好発品種:ペルシャ系長毛種、アメリカンショートヘアー、スコティッシュフォールド、
マンチカン、日本雑種猫など
◇肥大型心筋症
左心室肥大によってうっ血性心不全を引き起こす病気です。心雑音だけで生
涯無症状の猫もいますが、肺に水がたまって呼吸不全が起こったり(肺水腫)、
血栓症で後肢が麻痺することもあり、そのようなケースでは死亡率が高くなります。
好発品種:メインクーン、ラグドール、スコティッシュフォールド、マンチカン、
アメリカンショートヘアー、ペルシャ、日本雑種猫など
◇骨軟骨異形成症
主に四肢の関節に骨組織の増殖が起こる病気で、手根部(手首)や足根部(かかと)
に骨瘤(こつりゅう)と呼ばれる硬い骨のかたまりができることがあります。
骨瘤ができないケースもありますが、いずれも進行すると関節の動きに支障をきたし、
慢性的な関節炎の原因になります。
好発品種:スコティッシュフォールド、マンチカン、アメリカンカール、ヒマラヤン、
ペルシャなどで、湾曲した小さな耳(折れ耳)、短い足、
つぶれた鼻の猫で発症します。
◇ピルビン酸キナーゼ欠損症
ピルビン酸キナーゼという酵素が不足することによって赤血球が破壊され、
貧血が起こる病気です。

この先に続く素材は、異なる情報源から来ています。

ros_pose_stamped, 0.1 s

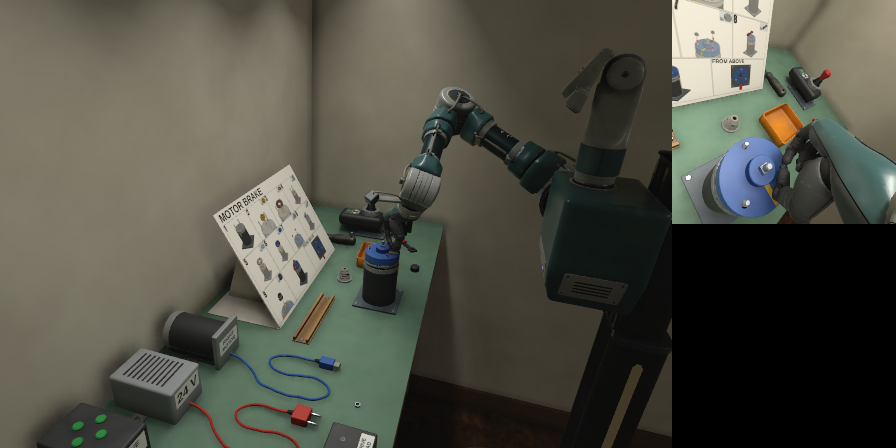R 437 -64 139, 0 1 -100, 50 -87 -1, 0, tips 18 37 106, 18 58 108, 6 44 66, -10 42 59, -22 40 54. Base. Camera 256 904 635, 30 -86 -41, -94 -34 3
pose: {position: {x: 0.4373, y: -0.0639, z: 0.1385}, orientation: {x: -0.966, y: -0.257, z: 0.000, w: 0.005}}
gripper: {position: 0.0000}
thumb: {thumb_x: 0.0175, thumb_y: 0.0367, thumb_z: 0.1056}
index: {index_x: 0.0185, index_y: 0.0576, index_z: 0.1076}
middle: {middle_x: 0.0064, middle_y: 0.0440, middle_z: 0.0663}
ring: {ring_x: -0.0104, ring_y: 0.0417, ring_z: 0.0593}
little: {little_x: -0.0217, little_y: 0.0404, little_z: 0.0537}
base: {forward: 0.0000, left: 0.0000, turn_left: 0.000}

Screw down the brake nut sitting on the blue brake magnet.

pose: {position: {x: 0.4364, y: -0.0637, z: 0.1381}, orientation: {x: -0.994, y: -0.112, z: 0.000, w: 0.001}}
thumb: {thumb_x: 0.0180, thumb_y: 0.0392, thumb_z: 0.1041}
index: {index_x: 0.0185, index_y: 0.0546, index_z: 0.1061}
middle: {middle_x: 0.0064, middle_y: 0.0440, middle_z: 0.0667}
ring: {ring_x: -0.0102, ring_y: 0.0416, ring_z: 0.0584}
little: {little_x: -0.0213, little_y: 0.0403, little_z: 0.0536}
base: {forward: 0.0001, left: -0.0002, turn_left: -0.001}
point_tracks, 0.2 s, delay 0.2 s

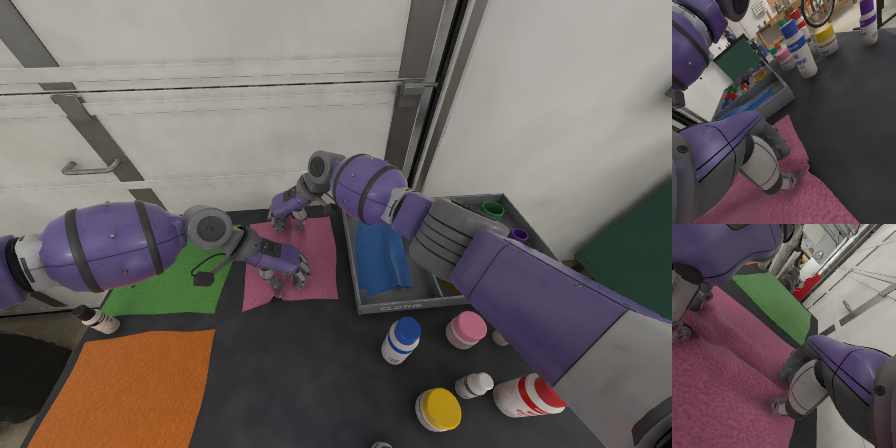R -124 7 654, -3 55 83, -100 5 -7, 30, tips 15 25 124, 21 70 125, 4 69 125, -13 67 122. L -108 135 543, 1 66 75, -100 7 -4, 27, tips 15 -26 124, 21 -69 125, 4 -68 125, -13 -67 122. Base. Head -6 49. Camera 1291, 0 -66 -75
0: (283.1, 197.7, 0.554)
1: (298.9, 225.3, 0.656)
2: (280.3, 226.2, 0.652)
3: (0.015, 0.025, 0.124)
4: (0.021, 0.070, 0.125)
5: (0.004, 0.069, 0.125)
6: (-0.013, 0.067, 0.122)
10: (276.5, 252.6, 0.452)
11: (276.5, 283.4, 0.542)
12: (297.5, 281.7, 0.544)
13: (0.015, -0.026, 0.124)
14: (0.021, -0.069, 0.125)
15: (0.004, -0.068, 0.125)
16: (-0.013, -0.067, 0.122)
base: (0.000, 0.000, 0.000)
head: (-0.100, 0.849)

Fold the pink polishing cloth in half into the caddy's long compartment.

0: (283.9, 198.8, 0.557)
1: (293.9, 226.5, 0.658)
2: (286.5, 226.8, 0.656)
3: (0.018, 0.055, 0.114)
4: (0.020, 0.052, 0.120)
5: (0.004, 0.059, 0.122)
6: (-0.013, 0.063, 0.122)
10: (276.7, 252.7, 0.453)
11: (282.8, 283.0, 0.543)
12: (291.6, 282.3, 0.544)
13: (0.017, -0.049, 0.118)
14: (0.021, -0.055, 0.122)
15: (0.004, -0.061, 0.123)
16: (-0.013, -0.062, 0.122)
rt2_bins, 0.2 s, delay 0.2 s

生後2〜3か月齢で貧血を発症し、多くの猫が4歳くらい
までに死亡します。
好発品種:アビシニアン、ソマリ、シンガプーラ、
ノルウェージャンフォレストキャット、ベンガル、メインクーン、
ラグドール、サイベリアンなど
◇進行性網膜萎縮症
眼の奥にある網膜が変性、萎縮することによって視力の低下が起こり、その後も
徐々に進行して失明にいたる病気です。猫ではまれな病気とされていますが、
栄養性の網膜変性や、感染性の網膜炎でも同様の症状が起こることがあります。
好発品種:アビシニアン、ソマリ、ペルシャ、シャム、ベンガル、ラグドール、
メインクーン、オシキャット、ノルウェージャンフォレストキャット、
オリエンタルショートヘアー、コーニッシュレックスなど
*ここで紹介した5つの病気は、すべて遺伝子検査が利用できます。